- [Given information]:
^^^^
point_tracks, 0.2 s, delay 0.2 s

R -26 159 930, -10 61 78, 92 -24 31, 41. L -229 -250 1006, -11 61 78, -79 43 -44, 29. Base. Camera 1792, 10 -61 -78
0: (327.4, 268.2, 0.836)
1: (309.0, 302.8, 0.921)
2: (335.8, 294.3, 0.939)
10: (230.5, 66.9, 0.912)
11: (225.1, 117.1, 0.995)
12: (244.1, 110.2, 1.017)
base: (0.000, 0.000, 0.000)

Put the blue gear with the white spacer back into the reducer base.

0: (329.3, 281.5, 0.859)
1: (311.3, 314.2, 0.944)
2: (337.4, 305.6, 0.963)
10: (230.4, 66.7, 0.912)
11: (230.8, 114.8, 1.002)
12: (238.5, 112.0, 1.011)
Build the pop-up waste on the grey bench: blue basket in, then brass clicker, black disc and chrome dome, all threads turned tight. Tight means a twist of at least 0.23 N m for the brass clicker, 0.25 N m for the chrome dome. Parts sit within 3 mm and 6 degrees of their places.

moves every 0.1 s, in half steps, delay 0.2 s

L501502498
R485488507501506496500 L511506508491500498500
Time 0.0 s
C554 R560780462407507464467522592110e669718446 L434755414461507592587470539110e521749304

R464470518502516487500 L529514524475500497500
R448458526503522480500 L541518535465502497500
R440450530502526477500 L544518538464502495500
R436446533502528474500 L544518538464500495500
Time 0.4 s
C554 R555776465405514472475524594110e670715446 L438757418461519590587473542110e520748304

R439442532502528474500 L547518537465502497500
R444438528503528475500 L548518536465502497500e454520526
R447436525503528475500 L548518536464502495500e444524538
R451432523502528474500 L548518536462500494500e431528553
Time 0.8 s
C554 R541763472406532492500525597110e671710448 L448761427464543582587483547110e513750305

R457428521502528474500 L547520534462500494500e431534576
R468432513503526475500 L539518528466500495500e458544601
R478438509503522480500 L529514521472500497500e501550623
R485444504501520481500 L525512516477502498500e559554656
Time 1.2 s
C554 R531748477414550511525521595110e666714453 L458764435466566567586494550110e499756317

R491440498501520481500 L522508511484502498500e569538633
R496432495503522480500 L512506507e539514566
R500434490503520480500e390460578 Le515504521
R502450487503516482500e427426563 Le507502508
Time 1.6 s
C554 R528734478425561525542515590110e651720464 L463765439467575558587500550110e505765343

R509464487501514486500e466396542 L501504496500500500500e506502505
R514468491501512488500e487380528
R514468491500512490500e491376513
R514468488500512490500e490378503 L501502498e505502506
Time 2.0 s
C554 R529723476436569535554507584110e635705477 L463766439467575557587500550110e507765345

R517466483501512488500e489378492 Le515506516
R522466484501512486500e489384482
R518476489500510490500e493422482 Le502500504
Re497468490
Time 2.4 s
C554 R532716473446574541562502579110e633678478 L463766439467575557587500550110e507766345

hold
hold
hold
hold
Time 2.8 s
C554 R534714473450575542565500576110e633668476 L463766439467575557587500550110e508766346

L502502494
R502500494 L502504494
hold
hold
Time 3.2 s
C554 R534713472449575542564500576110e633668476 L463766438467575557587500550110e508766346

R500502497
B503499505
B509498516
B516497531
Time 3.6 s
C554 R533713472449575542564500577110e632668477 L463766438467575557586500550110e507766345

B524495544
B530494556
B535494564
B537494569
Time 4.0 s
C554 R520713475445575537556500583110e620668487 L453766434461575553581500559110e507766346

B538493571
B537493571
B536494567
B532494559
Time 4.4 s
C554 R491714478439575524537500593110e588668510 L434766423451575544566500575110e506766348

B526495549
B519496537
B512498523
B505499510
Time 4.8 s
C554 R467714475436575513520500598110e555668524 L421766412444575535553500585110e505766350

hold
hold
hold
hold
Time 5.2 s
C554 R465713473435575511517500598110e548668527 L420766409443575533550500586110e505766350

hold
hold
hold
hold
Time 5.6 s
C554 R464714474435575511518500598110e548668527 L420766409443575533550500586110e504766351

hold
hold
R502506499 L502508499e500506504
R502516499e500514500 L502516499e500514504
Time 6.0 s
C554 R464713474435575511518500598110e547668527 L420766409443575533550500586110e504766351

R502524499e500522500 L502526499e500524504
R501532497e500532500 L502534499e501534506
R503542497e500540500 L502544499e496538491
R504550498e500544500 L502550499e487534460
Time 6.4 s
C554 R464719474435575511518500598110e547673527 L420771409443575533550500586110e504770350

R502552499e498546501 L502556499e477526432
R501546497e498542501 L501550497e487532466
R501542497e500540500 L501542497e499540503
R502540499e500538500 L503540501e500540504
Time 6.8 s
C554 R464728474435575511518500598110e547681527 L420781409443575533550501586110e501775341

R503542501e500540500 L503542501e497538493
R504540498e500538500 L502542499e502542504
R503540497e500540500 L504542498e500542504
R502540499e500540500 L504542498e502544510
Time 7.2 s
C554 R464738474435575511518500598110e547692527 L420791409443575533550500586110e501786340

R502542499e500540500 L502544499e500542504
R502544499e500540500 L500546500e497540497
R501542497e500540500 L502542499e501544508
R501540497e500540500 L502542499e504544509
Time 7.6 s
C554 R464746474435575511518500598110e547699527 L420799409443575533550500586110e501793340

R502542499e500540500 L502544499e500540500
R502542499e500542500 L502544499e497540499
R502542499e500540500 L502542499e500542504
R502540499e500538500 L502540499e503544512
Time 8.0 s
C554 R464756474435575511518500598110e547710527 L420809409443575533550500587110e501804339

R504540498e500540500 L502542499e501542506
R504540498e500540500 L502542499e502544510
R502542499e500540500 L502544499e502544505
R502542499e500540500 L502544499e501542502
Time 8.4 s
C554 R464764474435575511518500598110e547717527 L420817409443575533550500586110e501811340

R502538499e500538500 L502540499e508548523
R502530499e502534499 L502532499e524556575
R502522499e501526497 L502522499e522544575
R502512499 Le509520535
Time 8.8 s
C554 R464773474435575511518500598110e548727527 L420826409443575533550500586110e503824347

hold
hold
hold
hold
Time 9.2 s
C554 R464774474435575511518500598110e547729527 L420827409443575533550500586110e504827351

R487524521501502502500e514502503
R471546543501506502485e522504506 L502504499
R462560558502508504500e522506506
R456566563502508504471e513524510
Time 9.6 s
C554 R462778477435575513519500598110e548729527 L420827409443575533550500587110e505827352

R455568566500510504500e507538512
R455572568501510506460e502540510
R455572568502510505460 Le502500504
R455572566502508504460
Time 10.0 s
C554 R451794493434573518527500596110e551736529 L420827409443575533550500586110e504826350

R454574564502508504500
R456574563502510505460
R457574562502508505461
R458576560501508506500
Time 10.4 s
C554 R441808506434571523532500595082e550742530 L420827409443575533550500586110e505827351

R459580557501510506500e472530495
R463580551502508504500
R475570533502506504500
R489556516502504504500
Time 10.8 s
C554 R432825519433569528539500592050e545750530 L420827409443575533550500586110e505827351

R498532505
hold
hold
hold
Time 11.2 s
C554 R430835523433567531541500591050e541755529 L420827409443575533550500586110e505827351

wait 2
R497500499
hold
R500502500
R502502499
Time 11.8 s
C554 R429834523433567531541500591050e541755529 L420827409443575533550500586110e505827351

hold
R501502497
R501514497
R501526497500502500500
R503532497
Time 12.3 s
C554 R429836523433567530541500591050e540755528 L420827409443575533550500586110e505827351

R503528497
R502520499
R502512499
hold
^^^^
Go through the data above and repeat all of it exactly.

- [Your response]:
point_tracks, 0.2 s, delay 0.2 s

R -26 159 930, -10 61 78, 92 -24 31, 41. L -229 -250 1006, -11 61 78, -79 43 -44, 29. Base. Camera 1792, 10 -61 -78
0: (327.4, 268.2, 0.836)
1: (309.0, 302.8, 0.921)
2: (335.8, 294.3, 0.939)
10: (230.5, 66.9, 0.912)
11: (225.1, 117.1, 0.995)
12: (244.1, 110.2, 1.017)
base: (0.000, 0.000, 0.000)

Put the blue gear with the white spacer back into the reducer base.

0: (329.3, 281.5, 0.859)
1: (311.3, 314.2, 0.944)
2: (337.4, 305.6, 0.963)
10: (230.4, 66.7, 0.912)
11: (230.8, 114.8, 1.002)
12: (238.5, 112.0, 1.011)
Build the pop-up waste on the grey bench: blue basket in, then brass clicker, black disc and chrome dome, all threads turned tight. Tight means a twist of at least 0.23 N m for the brass clicker, 0.25 N m for the chrome dome. Parts sit within 3 mm and 6 degrees of their places.

moves every 0.1 s, in half steps, delay 0.2 s

L501502498
R485488507501506496500 L511506508491500498500
Time 0.0 s
C554 R560780462407507464467522592110e669718446 L434755414461507592587470539110e521749304

R464470518502516487500 L529514524475500497500
R448458526503522480500 L541518535465502497500
R440450530502526477500 L544518538464502495500
R436446533502528474500 L544518538464500495500
Time 0.4 s
C554 R555776465405514472475524594110e670715446 L438757418461519590587473542110e520748304

R439442532502528474500 L547518537465502497500
R444438528503528475500 L548518536465502497500e454520526
R447436525503528475500 L548518536464502495500e444524538
R451432523502528474500 L548518536462500494500e431528553
Time 0.8 s
C554 R541763472406532492500525597110e671710448 L448761427464543582587483547110e513750305

R457428521502528474500 L547520534462500494500e431534576
R468432513503526475500 L539518528466500495500e458544601
R478438509503522480500 L529514521472500497500e501550623
R485444504501520481500 L525512516477502498500e559554656
Time 1.2 s
C554 R531748477414550511525521595110e666714453 L458764435466566567586494550110e499756317

R491440498501520481500 L522508511484502498500e569538633
R496432495503522480500 L512506507e539514566
R500434490503520480500e390460578 Le515504521
R502450487503516482500e427426563 Le507502508
Time 1.6 s
C554 R528734478425561525542515590110e651720464 L463765439467575558587500550110e505765343

R509464487501514486500e466396542 L501504496500500500500e506502505
R514468491501512488500e487380528
R514468491500512490500e491376513
R514468488500512490500e490378503 L501502498e505502506
Time 2.0 s
C554 R529723476436569535554507584110e635705477 L463766439467575557587500550110e507765345

R517466483501512488500e489378492 Le515506516
R522466484501512486500e489384482
R518476489500510490500e493422482 Le502500504
Re497468490
Time 2.4 s
C554 R532716473446574541562502579110e633678478 L463766439467575557587500550110e507766345

hold
hold
hold
hold
Time 2.8 s
C554 R534714473450575542565500576110e633668476 L463766439467575557587500550110e508766346

L502502494
R502500494 L502504494
hold
hold
Time 3.2 s
C554 R534713472449575542564500576110e633668476 L463766438467575557587500550110e508766346

R500502497
B503499505
B509498516
B516497531
Time 3.6 s
C554 R533713472449575542564500577110e632668477 L463766438467575557586500550110e507766345

B524495544
B530494556
B535494564
B537494569
Time 4.0 s
C554 R520713475445575537556500583110e620668487 L453766434461575553581500559110e507766346

B538493571
B537493571
B536494567
B532494559
Time 4.4 s
C554 R491714478439575524537500593110e588668510 L434766423451575544566500575110e506766348

B526495549
B519496537
B512498523
B505499510
Time 4.8 s
C554 R467714475436575513520500598110e555668524 L421766412444575535553500585110e505766350

hold
hold
hold
hold
Time 5.2 s
C554 R465713473435575511517500598110e548668527 L420766409443575533550500586110e505766350

hold
hold
hold
hold
Time 5.6 s
C554 R464714474435575511518500598110e548668527 L420766409443575533550500586110e504766351

hold
hold
R502506499 L502508499e500506504
R502516499e500514500 L502516499e500514504
Time 6.0 s
C554 R464713474435575511518500598110e547668527 L420766409443575533550500586110e504766351

R502524499e500522500 L502526499e500524504
R501532497e500532500 L502534499e501534506
R503542497e500540500 L502544499e496538491
R504550498e500544500 L502550499e487534460
Time 6.4 s
C554 R464719474435575511518500598110e547673527 L420771409443575533550500586110e504770350

R502552499e498546501 L502556499e477526432
R501546497e498542501 L501550497e487532466
R501542497e500540500 L501542497e499540503
R502540499e500538500 L503540501e500540504
Time 6.8 s
C554 R464728474435575511518500598110e547681527 L420781409443575533550501586110e501775341

R503542501e500540500 L503542501e497538493
R504540498e500538500 L502542499e502542504
R503540497e500540500 L504542498e500542504
R502540499e500540500 L504542498e502544510
Time 7.2 s
C554 R464738474435575511518500598110e547692527 L420791409443575533550500586110e501786340

R502542499e500540500 L502544499e500542504
R502544499e500540500 L500546500e497540497
R501542497e500540500 L502542499e501544508
R501540497e500540500 L502542499e504544509
Time 7.6 s
C554 R464746474435575511518500598110e547699527 L420799409443575533550500586110e501793340

R502542499e500540500 L502544499e500540500
R502542499e500542500 L502544499e497540499
R502542499e500540500 L502542499e500542504
R502540499e500538500 L502540499e503544512
Time 8.0 s
C554 R464756474435575511518500598110e547710527 L420809409443575533550500587110e501804339

R504540498e500540500 L502542499e501542506
R504540498e500540500 L502542499e502544510
R502542499e500540500 L502544499e502544505
R502542499e500540500 L502544499e501542502
Time 8.4 s
C554 R464764474435575511518500598110e547717527 L420817409443575533550500586110e501811340

R502538499e500538500 L502540499e508548523
R502530499e502534499 L502532499e524556575
R502522499e501526497 L502522499e522544575
R502512499 Le509520535
Time 8.8 s
C554 R464773474435575511518500598110e548727527 L420826409443575533550500586110e503824347

hold
hold
hold
hold
Time 9.2 s
C554 R464774474435575511518500598110e547729527 L420827409443575533550500586110e504827351

R487524521501502502500e514502503
R471546543501506502485e522504506 L502504499
R462560558502508504500e522506506
R456566563502508504471e513524510
Time 9.6 s
C554 R462778477435575513519500598110e548729527 L420827409443575533550500587110e505827352

R455568566500510504500e507538512
R455572568501510506460e502540510
R455572568502510505460 Le502500504
R455572566502508504460
Time 10.0 s
C554 R451794493434573518527500596110e551736529 L420827409443575533550500586110e504826350

R454574564502508504500
R456574563502510505460
R457574562502508505461
R458576560501508506500
Time 10.4 s
C554 R441808506434571523532500595082e550742530 L420827409443575533550500586110e505827351

R459580557501510506500e472530495
R463580551502508504500
R475570533502506504500
R489556516502504504500
Time 10.8 s
C554 R432825519433569528539500592050e545750530 L420827409443575533550500586110e505827351

R498532505
hold
hold
hold
Time 11.2 s
C554 R430835523433567531541500591050e541755529 L420827409443575533550500586110e505827351

wait 2
R497500499
hold
R500502500
R502502499
Time 11.8 s
C554 R429834523433567531541500591050e541755529 L420827409443575533550500586110e505827351

hold
R501502497
R501514497
R501526497500502500500
R503532497
Time 12.3 s
C554 R429836523433567530541500591050e540755528 L420827409443575533550500586110e505827351

R503528497
R502520499
R502512499
hold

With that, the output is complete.